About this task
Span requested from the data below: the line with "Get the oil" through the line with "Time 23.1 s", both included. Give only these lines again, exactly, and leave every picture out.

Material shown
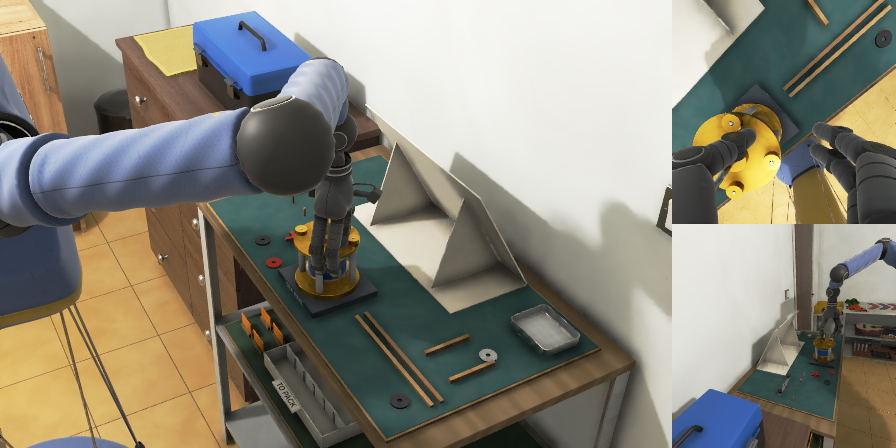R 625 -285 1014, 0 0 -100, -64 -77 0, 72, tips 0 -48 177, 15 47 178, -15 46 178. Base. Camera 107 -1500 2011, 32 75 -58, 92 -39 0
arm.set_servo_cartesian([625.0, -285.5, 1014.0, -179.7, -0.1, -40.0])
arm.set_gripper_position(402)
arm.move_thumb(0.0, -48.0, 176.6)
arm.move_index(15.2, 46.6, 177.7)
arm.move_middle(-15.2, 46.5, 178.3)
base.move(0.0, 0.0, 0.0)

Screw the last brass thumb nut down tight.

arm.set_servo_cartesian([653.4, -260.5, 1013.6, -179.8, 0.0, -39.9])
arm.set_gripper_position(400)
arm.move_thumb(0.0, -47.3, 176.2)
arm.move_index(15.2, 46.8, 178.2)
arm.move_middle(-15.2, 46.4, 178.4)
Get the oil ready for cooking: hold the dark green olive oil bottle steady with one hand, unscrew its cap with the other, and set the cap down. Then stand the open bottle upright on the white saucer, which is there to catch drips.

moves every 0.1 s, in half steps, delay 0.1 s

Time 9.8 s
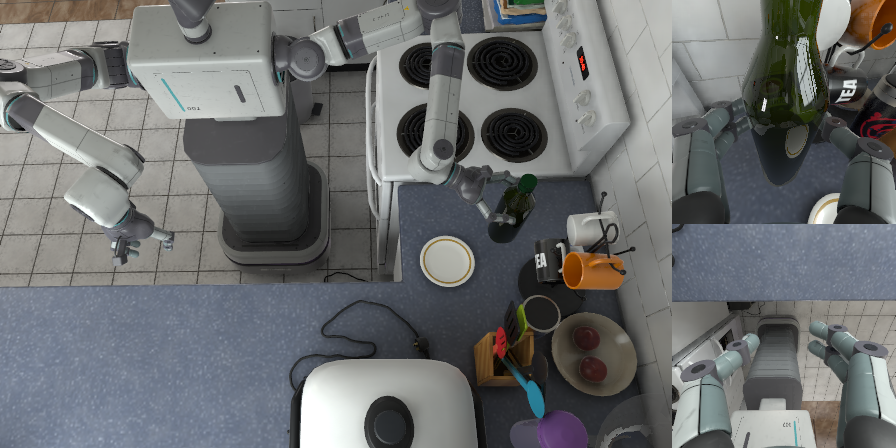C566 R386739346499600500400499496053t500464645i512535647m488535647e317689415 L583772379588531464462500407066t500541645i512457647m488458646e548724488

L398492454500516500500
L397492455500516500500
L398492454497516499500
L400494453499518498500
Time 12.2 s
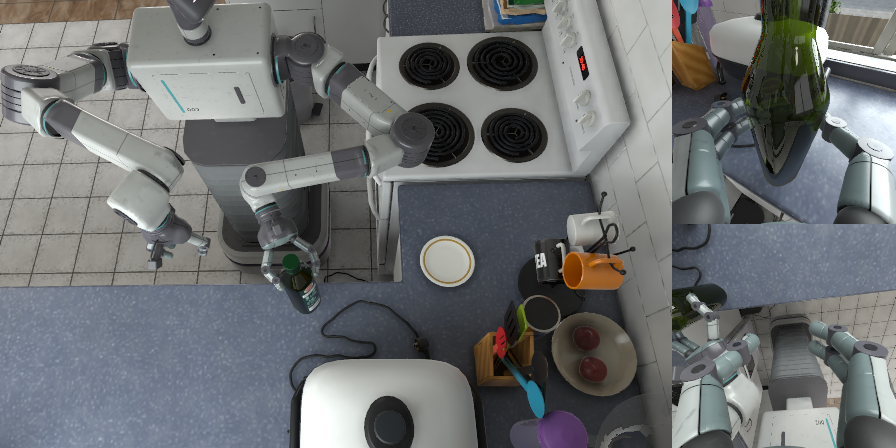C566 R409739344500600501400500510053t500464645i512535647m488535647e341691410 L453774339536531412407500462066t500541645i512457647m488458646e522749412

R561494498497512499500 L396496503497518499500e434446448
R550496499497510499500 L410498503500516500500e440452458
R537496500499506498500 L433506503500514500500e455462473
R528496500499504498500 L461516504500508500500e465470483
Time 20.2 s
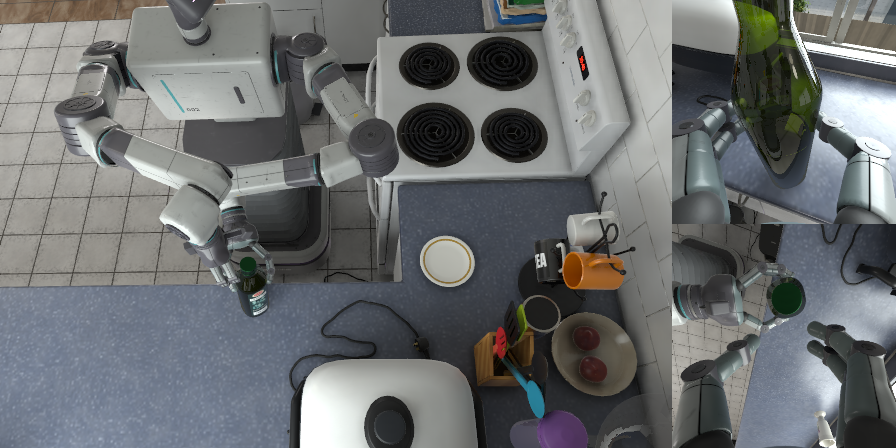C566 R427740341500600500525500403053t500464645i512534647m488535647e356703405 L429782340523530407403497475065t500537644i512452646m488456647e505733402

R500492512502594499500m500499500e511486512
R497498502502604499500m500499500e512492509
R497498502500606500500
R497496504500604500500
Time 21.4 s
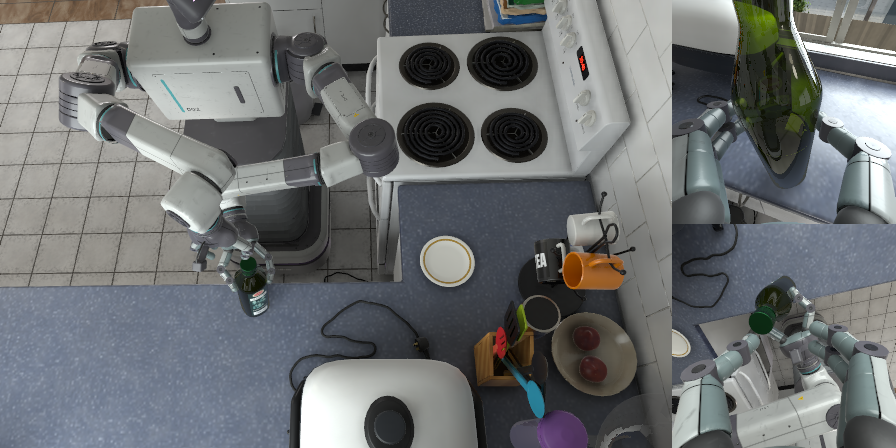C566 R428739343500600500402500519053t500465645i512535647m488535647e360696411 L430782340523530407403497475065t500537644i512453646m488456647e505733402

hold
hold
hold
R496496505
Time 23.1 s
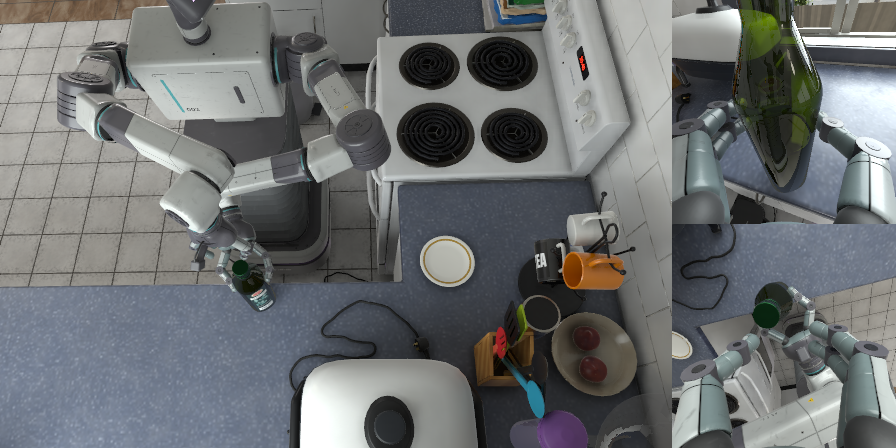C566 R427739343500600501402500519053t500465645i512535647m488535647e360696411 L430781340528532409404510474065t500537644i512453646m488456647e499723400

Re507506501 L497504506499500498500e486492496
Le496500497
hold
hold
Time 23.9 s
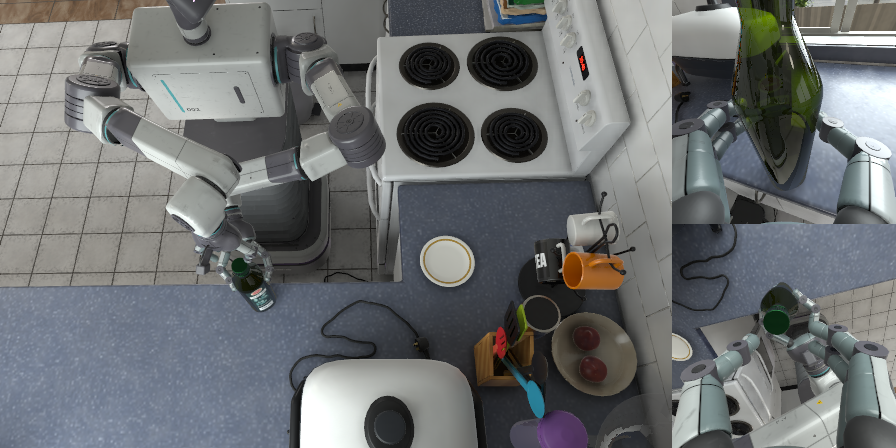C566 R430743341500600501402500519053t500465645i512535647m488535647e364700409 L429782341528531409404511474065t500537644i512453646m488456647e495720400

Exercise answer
Get the oil ready for cooking: hold the dark green olive oil bottle steady with one hand, unscrew its cap with the other, and set the cap down. Then stand the open bottle upright on the white saucer, which is there to catch drips.

moves every 0.1 s, in half steps, delay 0.1 s

Time 9.8 s
C566 R386739346499600500400499496053t500464645i512535647m488535647e317689415 L583772379588531464462500407066t500541645i512457647m488458646e548724488

L398492454500516500500
L397492455500516500500
L398492454497516499500
L400494453499518498500
Time 12.2 s
C566 R409739344500600501400500510053t500464645i512535647m488535647e341691410 L453774339536531412407500462066t500541645i512457647m488458646e522749412

R561494498497512499500 L396496503497518499500e434446448
R550496499497510499500 L410498503500516500500e440452458
R537496500499506498500 L433506503500514500500e455462473
R528496500499504498500 L461516504500508500500e465470483
Time 20.2 s
C566 R427740341500600500525500403053t500464645i512534647m488535647e356703405 L429782340523530407403497475065t500537644i512452646m488456647e505733402

R500492512502594499500m500499500e511486512
R497498502502604499500m500499500e512492509
R497498502500606500500
R497496504500604500500
Time 21.4 s
C566 R428739343500600500402500519053t500465645i512535647m488535647e360696411 L430782340523530407403497475065t500537644i512453646m488456647e505733402

hold
hold
hold
R496496505
Time 23.1 s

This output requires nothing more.